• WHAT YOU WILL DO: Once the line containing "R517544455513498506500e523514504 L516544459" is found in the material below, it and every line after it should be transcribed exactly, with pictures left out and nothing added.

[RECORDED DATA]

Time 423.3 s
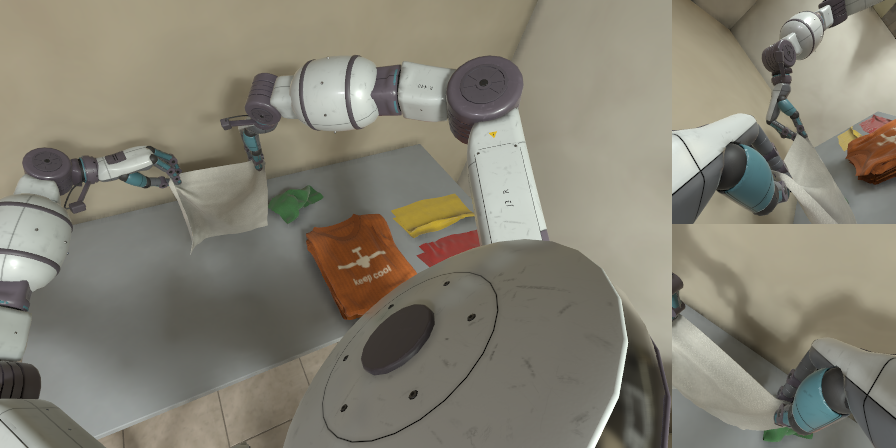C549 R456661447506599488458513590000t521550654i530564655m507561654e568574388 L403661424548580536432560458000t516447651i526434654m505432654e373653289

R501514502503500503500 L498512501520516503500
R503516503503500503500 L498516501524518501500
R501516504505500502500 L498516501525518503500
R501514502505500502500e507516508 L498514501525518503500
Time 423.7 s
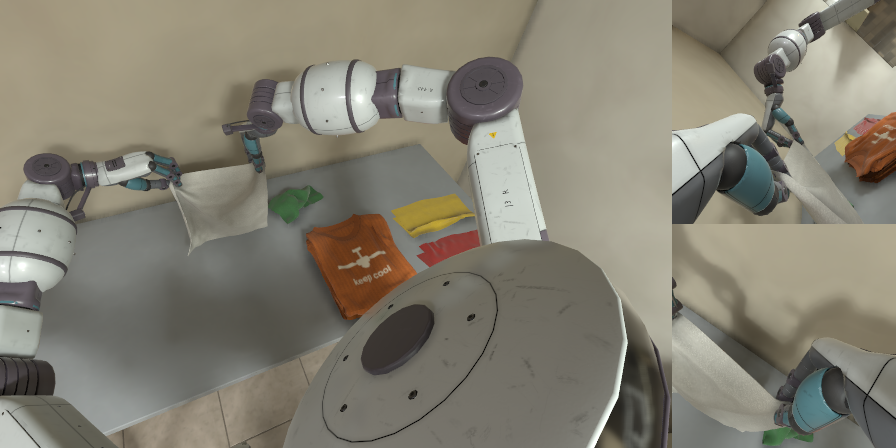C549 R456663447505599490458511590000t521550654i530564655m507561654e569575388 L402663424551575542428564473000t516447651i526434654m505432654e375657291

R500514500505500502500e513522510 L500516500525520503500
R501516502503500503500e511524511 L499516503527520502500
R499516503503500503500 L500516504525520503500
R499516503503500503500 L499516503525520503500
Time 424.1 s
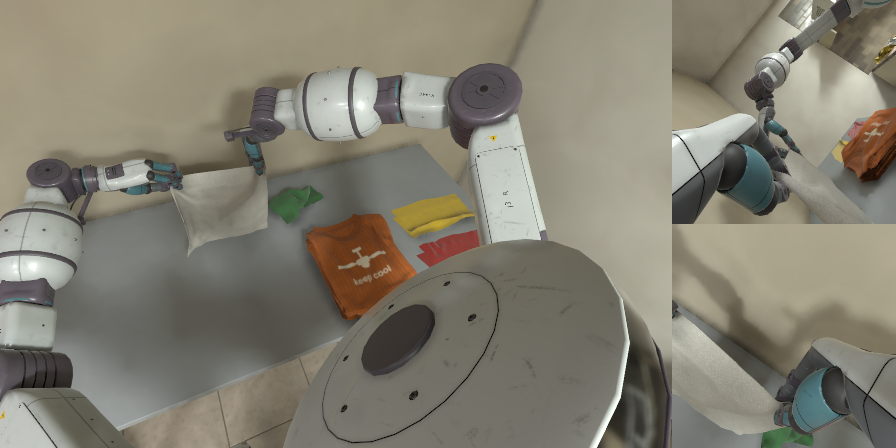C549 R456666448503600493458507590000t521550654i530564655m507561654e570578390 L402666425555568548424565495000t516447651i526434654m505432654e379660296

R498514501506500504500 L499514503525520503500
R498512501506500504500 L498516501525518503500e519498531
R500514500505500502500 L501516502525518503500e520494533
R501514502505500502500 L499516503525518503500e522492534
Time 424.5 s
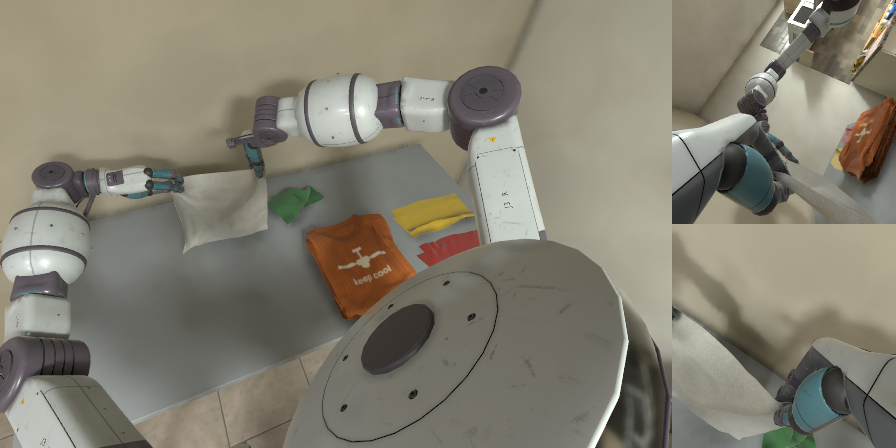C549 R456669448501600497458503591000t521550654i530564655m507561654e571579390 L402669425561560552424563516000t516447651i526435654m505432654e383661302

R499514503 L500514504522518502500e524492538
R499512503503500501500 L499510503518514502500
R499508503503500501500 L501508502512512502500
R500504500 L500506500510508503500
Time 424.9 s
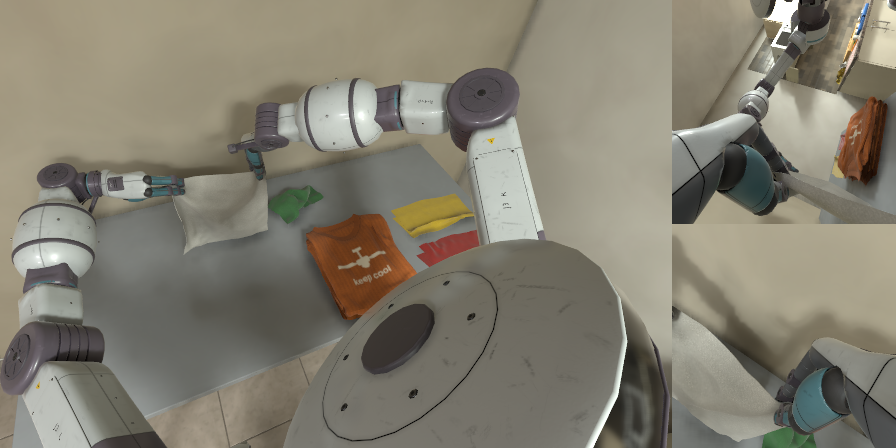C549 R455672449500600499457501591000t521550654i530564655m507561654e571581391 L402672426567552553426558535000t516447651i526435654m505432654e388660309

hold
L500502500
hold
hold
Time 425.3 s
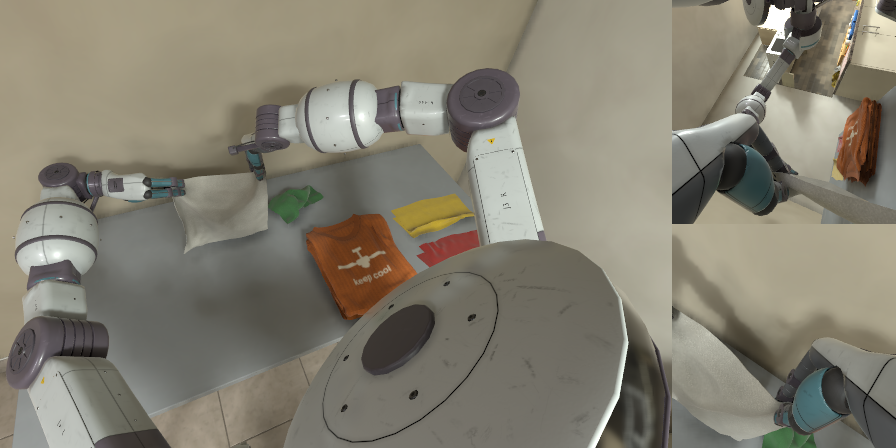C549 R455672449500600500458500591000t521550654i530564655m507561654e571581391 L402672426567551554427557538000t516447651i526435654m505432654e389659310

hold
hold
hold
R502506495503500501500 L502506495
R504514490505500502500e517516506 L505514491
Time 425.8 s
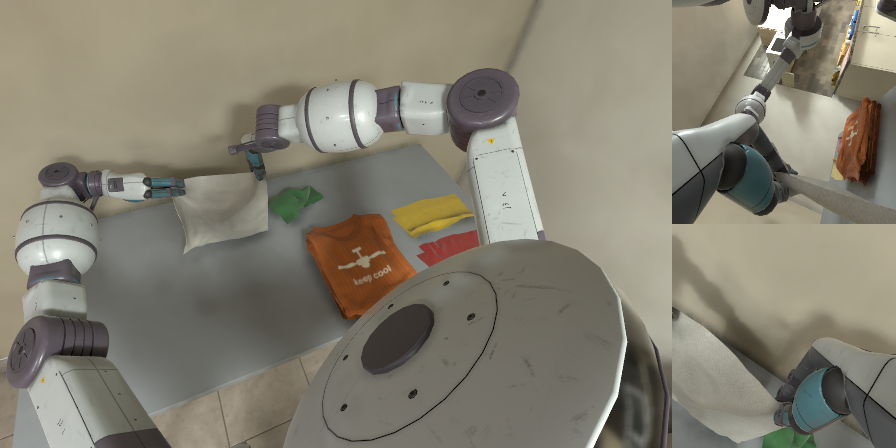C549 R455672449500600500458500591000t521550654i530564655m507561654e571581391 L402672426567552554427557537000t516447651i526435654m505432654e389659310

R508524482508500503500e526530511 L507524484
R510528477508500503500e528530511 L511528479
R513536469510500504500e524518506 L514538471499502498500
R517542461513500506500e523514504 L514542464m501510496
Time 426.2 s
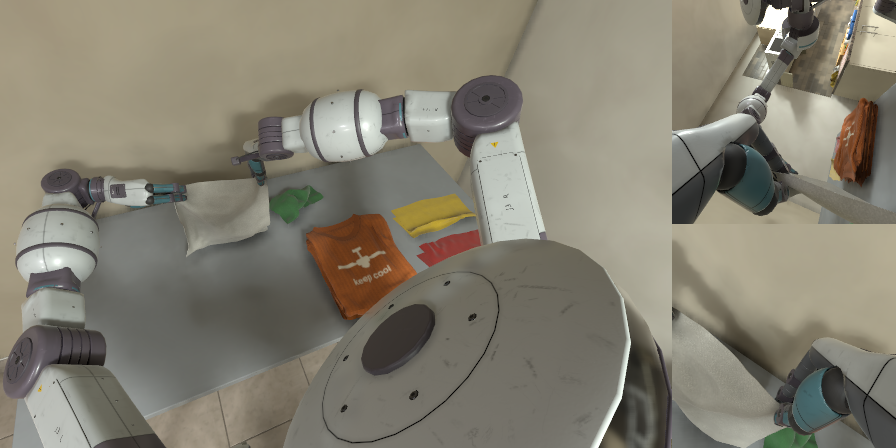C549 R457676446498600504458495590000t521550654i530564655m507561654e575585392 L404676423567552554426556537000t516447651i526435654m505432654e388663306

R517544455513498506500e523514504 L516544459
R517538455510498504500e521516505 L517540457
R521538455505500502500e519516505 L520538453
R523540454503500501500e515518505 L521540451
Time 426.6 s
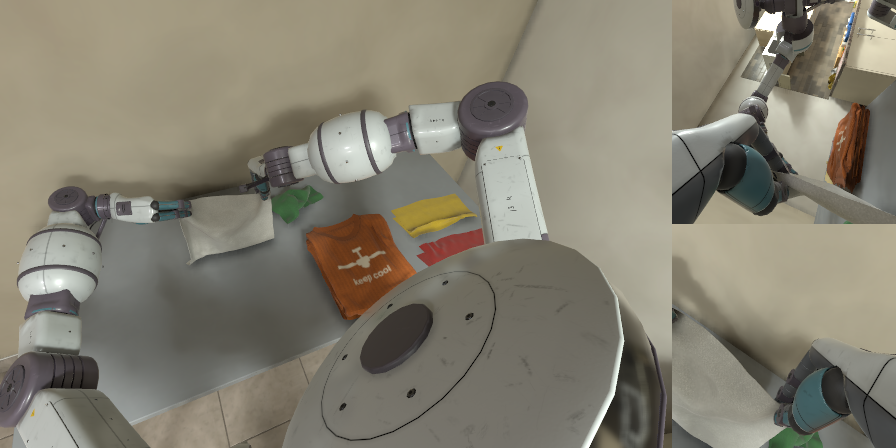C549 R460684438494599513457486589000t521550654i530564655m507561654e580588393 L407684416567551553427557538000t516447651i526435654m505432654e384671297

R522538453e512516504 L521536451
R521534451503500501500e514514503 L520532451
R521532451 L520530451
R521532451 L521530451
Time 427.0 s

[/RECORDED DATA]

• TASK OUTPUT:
R517544455513498506500e523514504 L516544459
R517538455510498504500e521516505 L517540457
R521538455505500502500e519516505 L520538453
R523540454503500501500e515518505 L521540451
Time 426.6 s
C549 R460684438494599513457486589000t521550654i530564655m507561654e580588393 L407684416567551553427557538000t516447651i526435654m505432654e384671297

R522538453e512516504 L521536451
R521534451503500501500e514514503 L520532451
R521532451 L520530451
R521532451 L521530451
Time 427.0 s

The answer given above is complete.